“Il consorzio Netcomm vede con favore iniziative come quella del voucher alle Pmi per l’internazionalizzazione, voluta dal Ministero dello Sviluppo economico. Una misura volta a introdurre un contributo a fondo perduto che sia di sostegno economico per la copertura di servizi erogati dalle imprese che intendono guardare ai mercati oltreconfine, favorendo l’inserimento aziendale per almeno 6 mesi di una figura specializzata, il cosiddetto ‘temporary export manager, capace di studiare, progettare e gestire i processi e i programmi sui mercati esteri. Ma chi opera nel commercio elettronico sa che, per un vero sviluppo e per la crescita dell’export, questo non basta: bisogna introdurre misure similari per lo sviluppo dell’ambiente digitale e in particolare dell’export digitale”. Lo afferma Roberto Liscia (nella foto), presidente di Netcomm, durante l’evento “eCommerce, internazionalizzazione del Made in Italy e norme non all’altezza” promosso dal Consorzio che si è tenuto alla camera dei Deputati.
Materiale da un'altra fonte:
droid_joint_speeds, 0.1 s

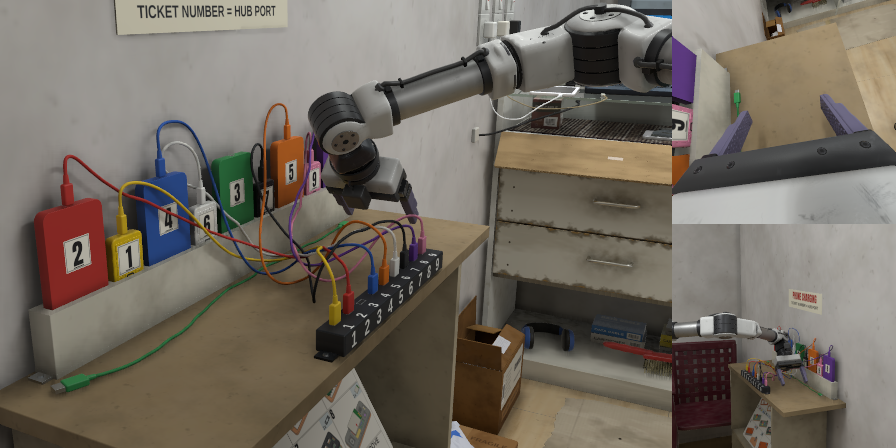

“Si dovrebbe estendere il programma di sostegno economico in questo senso – prosegue Liscia – ampliando il raggio di operatività del bando al fine di offrire un supporto concreto per trasformare i processi e i contenuti dell’attività commerciale, per ricevere consulenza e per sviluppare adeguatamente la multicanalità. Le Pmi hanno bisogno di investire nel digitale per competere con il mercato, e chi si occupa di Made in Italy, allo stesso tempo, sa quanto il digitale sia ormai essenziale all’export. La politica deve farsi carico di queste necessità e deve lavorare sulla promozione del prodotto italiano, sulle stesse aziende italiane, per incentivare la loro crescita”.
“L’e-commerce rappresenta una grande opportunità per la vendita del prodotto italiano all’estero – prosegue Liscia – Il commercio elettronico italiano rappresenta non più del 4% delle vendite italiane, e le imprese che vendono online in Italia sono solo 40.000 in un contesto europeo di oltre 750.000 imprese attive sul digitale. Stiamo, finalmente, assistendo a un forte interesse delle imprese, in particolare del Made in Italy e della grande distribuzione, che si sono rese conto delle enormi opportunità che il digitale può offrire in un momento in cui i fattori recessivi stanno mettendo in discussione i modelli di business e di vendita tradizionali. Tuttavia, il commercio online del Made in Italy ha oggi difficoltà di crescita oltre confine. Il legislatore deve aprirsi a soluzioni anche importanti che portino al superamento degli ostacoli: la semplificazione normativa è una strada da percorrere, insieme alla redazione di accordi bilaterali con i paesi esteri e alla promozione della cultura in un contesto che favorisca l’inserimento di giovani studenti nelle realtà aziendali, sviluppando competenze utili all’export digitale”.
Tra i suggerimenti alle istituzioni italiane di Netcomm c’è quello di lavorare a livello europeo, collaborando con la Commissione, che è impegnata nella revisione delle direttive che dettano la disciplina delle vendite a distanza e del commercio elettronico. Sul sul fronte nazionale, il consorzio propone di rivedere la normativa che incide sull’e-commerce, che ha origine negli anni Novanta: “Avrebbe senso – si legge in una nota di Netcomm – la revisione della normativa fiscale in tema di accise per l’esportazione del vino, della procedura per l’iscrizione nel Vies (Vat Information Exchange System), e la revisione della regolamentazione del Codice del Consumo (come l’art. 51) laddove, per scelta italiana, le imprese si trovano a dover fronteggiare oneri informativi e di raccolta del consenso del consumatore poco adatti alla prassi dinamica delle vendite a distanza”.